What I am describing, of course, is a tax code with only one rate, which some have called the flat tax or fair tax. And before anyone says “It won’t work here,” let’s consider where it has worked. Consider Hong Kong, which has had a 15% flat tax since 1947. It is one of the most prosperous cities in the world. How about Ireland and its 12.5% flat tax? Historically Ireland was renowned for its poverty and lost a million people 160 years ago in its potato famine. Today’s low taxes have made the Celtic Tiger a haven for international companies looking for low tax locales to build manufacturing plants. The Economist magazine ranked Ireland the best place in the world to live based on a "quality of life.”

What would happen if the US went from the highest taxed country in the world for businesses to the lowest? Those who excoriate outsourcing would have to find something new to complain about because the capital and jobs which are driven off-shore by high taxes would return with low taxes.

Mr. Warren Buffett has been in the news of late, complaining that he doesn’t pay enough tax. I know of no restriction for him to pay more voluntarily. I also know of no attempt by him to do so.

Among his perennial complaints about the tax code is his criticism that the payroll tax is too regressive. I happen to agree with him. I happen to disagree with his solution that the wage base should be increased. Instead my tax reform would get rid of payroll taxes altogether. In doing so, my reform would simply be following the example of Congress, which years ago began spending the Social Security surplus, created by the payroll tax, on general government expenditures. Since Congress considers that surplus to be no different than personal incomes, I agree with them. A separate tax to pay money into Social Security so Congress can filch it for general expenditures is a charade. We don’t need two taxes – an income and a payroll tax – there should be one tax on income – period.

I would also abolish all of the loopholes and exemptions that are so hateful to the current White House resident – which includes those he has proposed like exemptions for green energy, exemptions for companies that hire vets, exemptions for companies that continue business in this country and penalties for those which don’t, exemptions for small businesses and college students and building owners who install conservation gadgets, and exemptions for hi-tech producers. I agree with him that everyone should pay their “fair share” and his loopholes are no different from those he hates.

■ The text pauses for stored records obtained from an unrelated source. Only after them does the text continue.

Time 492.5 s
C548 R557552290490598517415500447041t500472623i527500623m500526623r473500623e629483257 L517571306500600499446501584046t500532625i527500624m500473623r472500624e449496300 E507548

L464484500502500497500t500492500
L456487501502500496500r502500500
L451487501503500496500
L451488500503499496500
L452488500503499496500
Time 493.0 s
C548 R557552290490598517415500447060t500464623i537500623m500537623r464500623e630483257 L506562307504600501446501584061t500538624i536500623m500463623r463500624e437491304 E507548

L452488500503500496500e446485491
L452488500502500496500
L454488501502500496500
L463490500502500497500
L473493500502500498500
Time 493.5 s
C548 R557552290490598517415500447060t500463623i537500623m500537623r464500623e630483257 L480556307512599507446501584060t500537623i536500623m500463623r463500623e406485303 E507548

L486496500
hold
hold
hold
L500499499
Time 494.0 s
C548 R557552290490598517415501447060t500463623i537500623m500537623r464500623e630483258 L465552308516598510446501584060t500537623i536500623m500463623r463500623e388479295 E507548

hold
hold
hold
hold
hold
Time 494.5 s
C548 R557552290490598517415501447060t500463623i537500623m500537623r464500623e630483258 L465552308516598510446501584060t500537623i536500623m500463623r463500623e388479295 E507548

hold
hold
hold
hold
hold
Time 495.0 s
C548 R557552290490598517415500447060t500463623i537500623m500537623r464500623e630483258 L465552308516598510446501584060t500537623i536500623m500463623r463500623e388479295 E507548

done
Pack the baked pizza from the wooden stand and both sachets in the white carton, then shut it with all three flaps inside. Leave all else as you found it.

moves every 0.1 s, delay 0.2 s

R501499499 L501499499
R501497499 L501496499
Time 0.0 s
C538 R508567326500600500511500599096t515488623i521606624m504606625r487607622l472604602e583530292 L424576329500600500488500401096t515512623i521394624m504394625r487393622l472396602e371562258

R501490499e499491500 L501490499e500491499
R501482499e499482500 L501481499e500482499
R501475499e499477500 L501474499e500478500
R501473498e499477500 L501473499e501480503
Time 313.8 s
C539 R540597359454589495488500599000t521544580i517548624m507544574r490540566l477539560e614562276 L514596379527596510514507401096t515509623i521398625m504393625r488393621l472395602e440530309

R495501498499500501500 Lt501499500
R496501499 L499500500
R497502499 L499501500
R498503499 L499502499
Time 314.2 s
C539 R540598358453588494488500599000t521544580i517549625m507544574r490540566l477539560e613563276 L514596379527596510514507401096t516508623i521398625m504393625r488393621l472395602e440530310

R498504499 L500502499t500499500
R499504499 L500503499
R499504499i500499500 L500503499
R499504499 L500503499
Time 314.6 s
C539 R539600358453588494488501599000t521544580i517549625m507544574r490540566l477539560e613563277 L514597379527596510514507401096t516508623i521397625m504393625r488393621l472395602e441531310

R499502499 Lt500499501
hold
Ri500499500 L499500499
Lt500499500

I promised to be brief so I’ll have to leave my comments about government regulation reform, energy independence, housing, downsizing our military, banking reforms, illegal immigration, the Middle East and Israel, the war on terror, and America’s influence in the world for another SOTU speech.

I will say this in closing, however.

We live in a dangerous world and nobody chose us to police it. We can’t run around the world righting every wrong. There are too many of them. But we must be prepared if the bad guys ever try to do us harm. To them, I give this warning.

When I was a boy, my parents moved around a lot. Every time we moved I found myself in a new pecking order of toughness in the neighborhood. I wasn’t a big kid but I learned unless I wanted to be in a lot of fights – which I didn’t – I had to have a plan. Therefore, when my parents moved to another city or neighborhood, I checked around to learn who the biggest bully was. Then I would find that boy and pick a fight with him. I’d beat the daylights out of him and sometimes I’d get the daylights beat out of me in the process. I never lost a fight, though some were draws. But after that, I didn’t have to fight anymore. And, I had a lot of friends.

Bad guys of the world: you’ve been warned.

Thank you and good night. God bless all of you. And God bless America!